Well! Knoah had his MRI on Friday!

Needless to say, I was a nervous wreak! We had to leave the house at 8:30 in the morning! He was crying basically the whole time we drove up there. He finally fell asleep just about the time I miss the exit. So I had to turn around and stop at the gas station and ask for directions.

We arrive at Mott at like 9:40am. I run to the Nuclear Medicine Unit to register him for the MRI at 10:10am. We wait a bit and then the nurse calls our name and takes us into a room to get Knoah’s weight, length and information. Then the anesthesiologist comes in with the article I sent them! YEAH!!! He said the he read it and he realizes there are neck precautions for Knoah. I said yes and I thank him for reading it. He explains that it is not a problem and they will be ready for him in a minute.

Exhale. 11:25am.

When they finally come get him, I hand Knoah over. My heart starts to beat a bit faster. I give him ten thousand kisses, tell him I love him and I’ll see him later. His eyes. His eyes were looking at me like I betrayed him. The tech turns around and walks away.

I stand in the room, alone, scared and determined I was not going to worry anymore than I am going too.

I walk to the waiting room and see a sea of faces. Parents waiting for the children. Some are playing cards, others are sitting with their spouses watching T.V..

I decided to take Knoah’s car seat out to the car and drop off his medical book (requires another post). I grab his stroller and I call Will. I didn’t call for any reason, I just wanted to hear his voice. I chit chat for a sec and they make my way to the waiting room.

I give the receptionist my name and she says to have a seat and they’ll let me know if they receive any information.

10 minutes later or at 11:40am, I decide to go get lunch. I wasn’t serving anyone by sitting there looking pathetic. I find the cafeteria and have Garden Cod, carrots and roasted red potatoes. It was actually very good, for hospital food. After 20 minutes, I walk back to the waiting room. I figure 15 minutes of waiting silently isn’t as bad as waiting an hour. I find an OK magazine and read it cover to cover. Heather also calls to see how we are doing. We talk for a bit. It helps.

Why is it taking so long? The receptionist asks if I would like her to call for information, I said yes.

They tell her in about 5 minutes they will take him to recovery and when he wakes up, they call us.

Great!!

It’s 1:50pm. Huh. They should be out by now. I decide to walk. I can’t just sit there and have all of these horrible images run through my head. Like, some thing’s wrong. He’s not okay and they don’t want to tell me. (Our brains, while amazing in it’s own right, simple do not help when we want it to be blank.)
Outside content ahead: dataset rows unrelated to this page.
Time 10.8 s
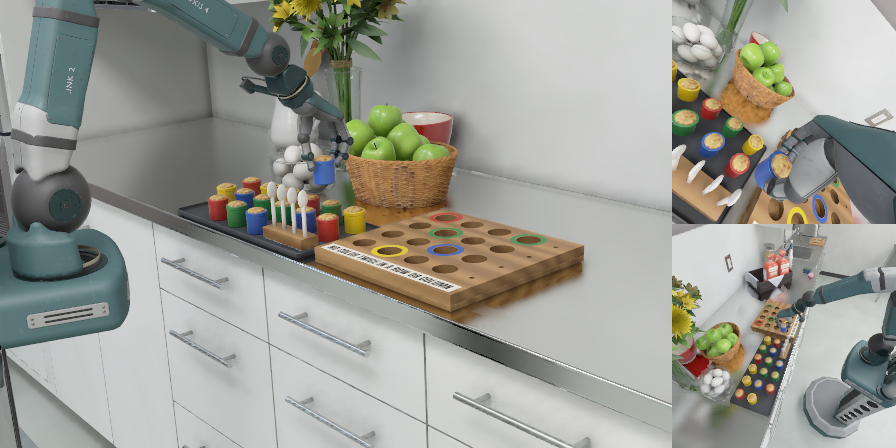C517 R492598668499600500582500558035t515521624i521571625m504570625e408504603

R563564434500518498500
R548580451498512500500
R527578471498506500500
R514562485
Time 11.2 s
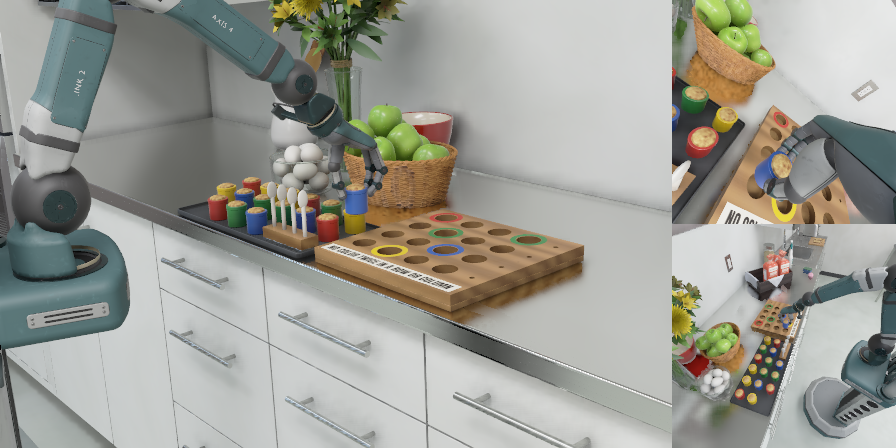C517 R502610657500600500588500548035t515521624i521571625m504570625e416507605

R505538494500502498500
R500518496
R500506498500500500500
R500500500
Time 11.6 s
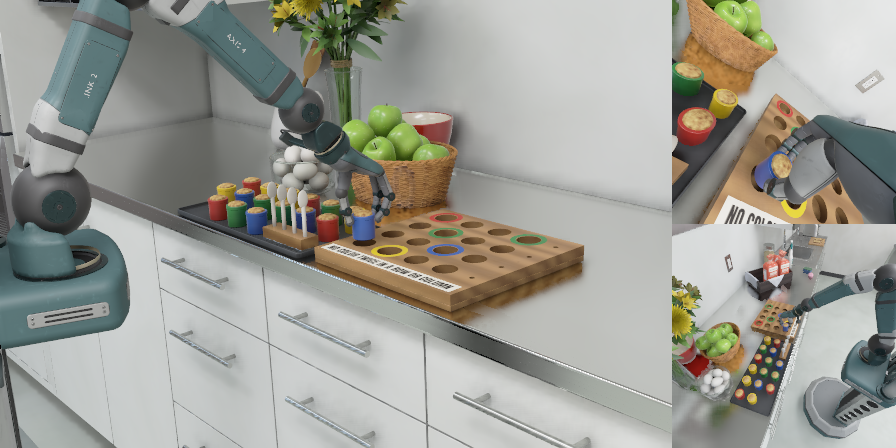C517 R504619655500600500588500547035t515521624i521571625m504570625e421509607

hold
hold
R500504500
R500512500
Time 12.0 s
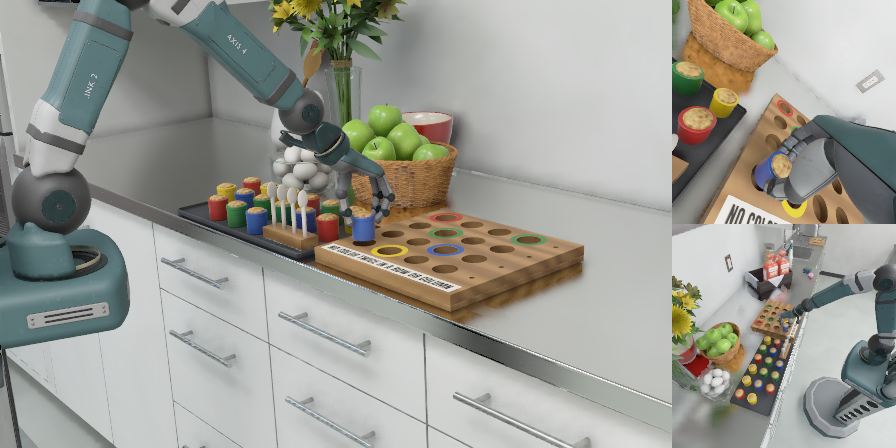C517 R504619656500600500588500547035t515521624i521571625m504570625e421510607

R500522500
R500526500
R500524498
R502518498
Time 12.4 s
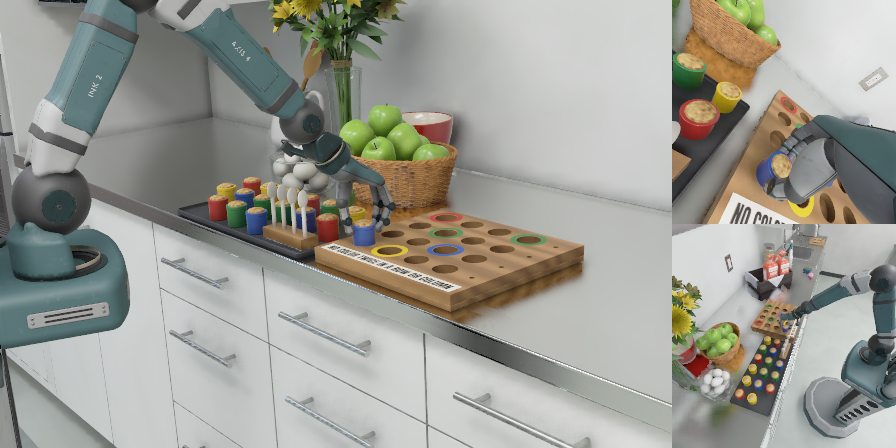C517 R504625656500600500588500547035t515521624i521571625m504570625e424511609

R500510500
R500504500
At 2:15pm they call! EUREKA!! I jump up out of my chair and I am as giddy as a toddler on a sugar high! I basically run (OK, I didn’t but I wanted too) to the recovery room. Room 9.
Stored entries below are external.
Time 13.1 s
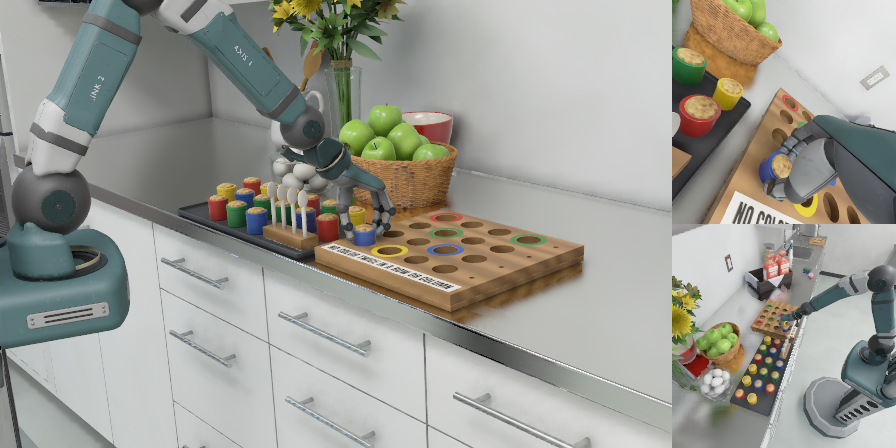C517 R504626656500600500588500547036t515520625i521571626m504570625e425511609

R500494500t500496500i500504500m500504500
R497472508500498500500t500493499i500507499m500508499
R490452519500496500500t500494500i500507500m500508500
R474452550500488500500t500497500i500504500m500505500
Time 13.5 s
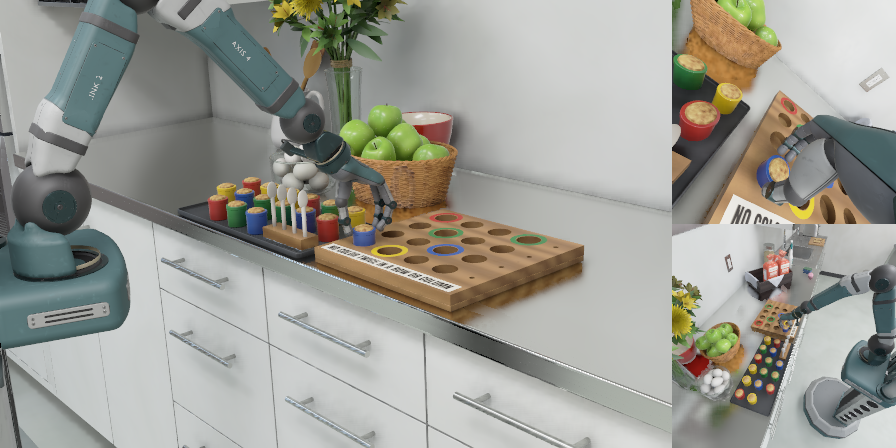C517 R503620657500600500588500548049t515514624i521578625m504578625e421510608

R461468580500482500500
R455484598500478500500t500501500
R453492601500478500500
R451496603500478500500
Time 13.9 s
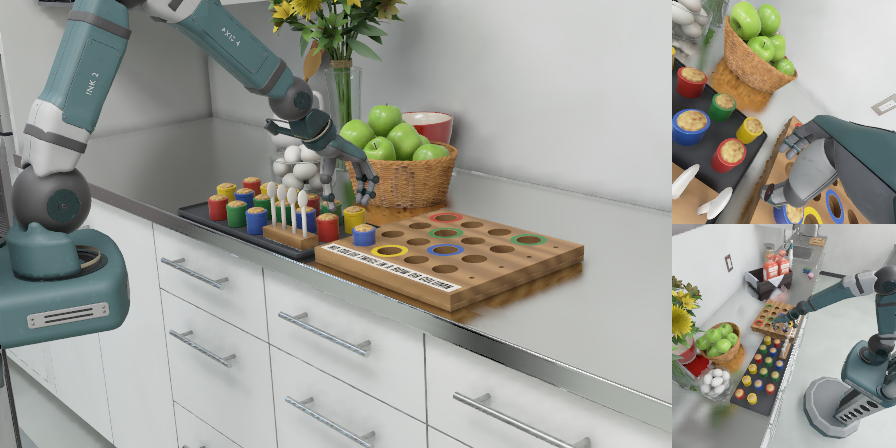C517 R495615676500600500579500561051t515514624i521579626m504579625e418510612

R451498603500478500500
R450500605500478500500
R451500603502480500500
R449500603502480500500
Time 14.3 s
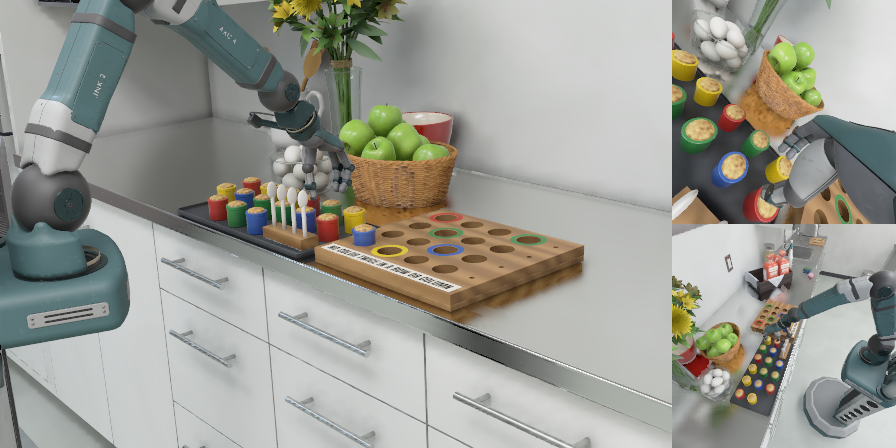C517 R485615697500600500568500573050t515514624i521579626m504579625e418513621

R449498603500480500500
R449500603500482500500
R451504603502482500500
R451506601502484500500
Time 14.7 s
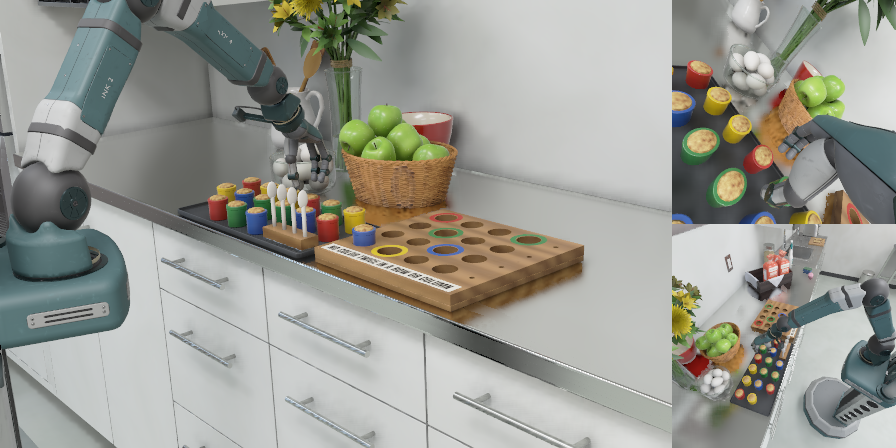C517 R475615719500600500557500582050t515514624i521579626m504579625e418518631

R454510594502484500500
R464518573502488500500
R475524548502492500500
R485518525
There he is! He is awake and chewing on his foot. “Hi baby!” I lean down to grab both sides of his face, my eyes tear up and a release of emotions are gone. I grab his face and kiss his cheeks softly, he in turn, grabs my face, draws it to his saliva laddened lips and kicks me on the side of the head.

My baby boy!!

They said he did well, there were no complications and they got his neck and complete spine! YEAH!!!! Well find out the results August 24.

After an hour, I am allowed to take him home. They explain the risk for increased apnea and to watch him. Give him Tylenol if needed and feed him as he desires.

Heading home at last!

That night, he is a bit drowsy, but he is in good spirits and I watch him breath, thanking the good Lord for protecting him and allowing me to be him mother.
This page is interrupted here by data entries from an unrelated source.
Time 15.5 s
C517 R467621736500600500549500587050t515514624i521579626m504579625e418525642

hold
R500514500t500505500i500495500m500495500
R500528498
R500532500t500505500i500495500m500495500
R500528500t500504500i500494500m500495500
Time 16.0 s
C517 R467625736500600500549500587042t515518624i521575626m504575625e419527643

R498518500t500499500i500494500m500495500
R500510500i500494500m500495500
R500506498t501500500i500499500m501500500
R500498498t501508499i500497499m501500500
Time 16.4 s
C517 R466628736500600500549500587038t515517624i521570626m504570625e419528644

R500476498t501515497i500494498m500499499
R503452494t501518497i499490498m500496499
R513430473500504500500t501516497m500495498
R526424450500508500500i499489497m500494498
We have to make a trip to Ann Arbor in the morning. Knoah is having an MRI of the neck and complete spine.

Not a fun day! They have to sedate him. I am not looking forward to that. There is an article that describes sedation in people with dwarfism.

Out of the major concerns are: Apnea, Cord Compression, Visualization of the Larynx, Hydrocephalus with Intracranial Pressure.

The one’s I am really concerned with are the Apnea (self explanatory), the Cord Compression and the Intracranial Pressure.

The MRI will take about an hour, provided there are no complications then he will be moved out into recovery for an hour, provided again, no complications.

I am going to take a book with me, not expecting I am really going to read it. I will probably roam around the hospital. Grab something to eat, make phone calls and think, way too much!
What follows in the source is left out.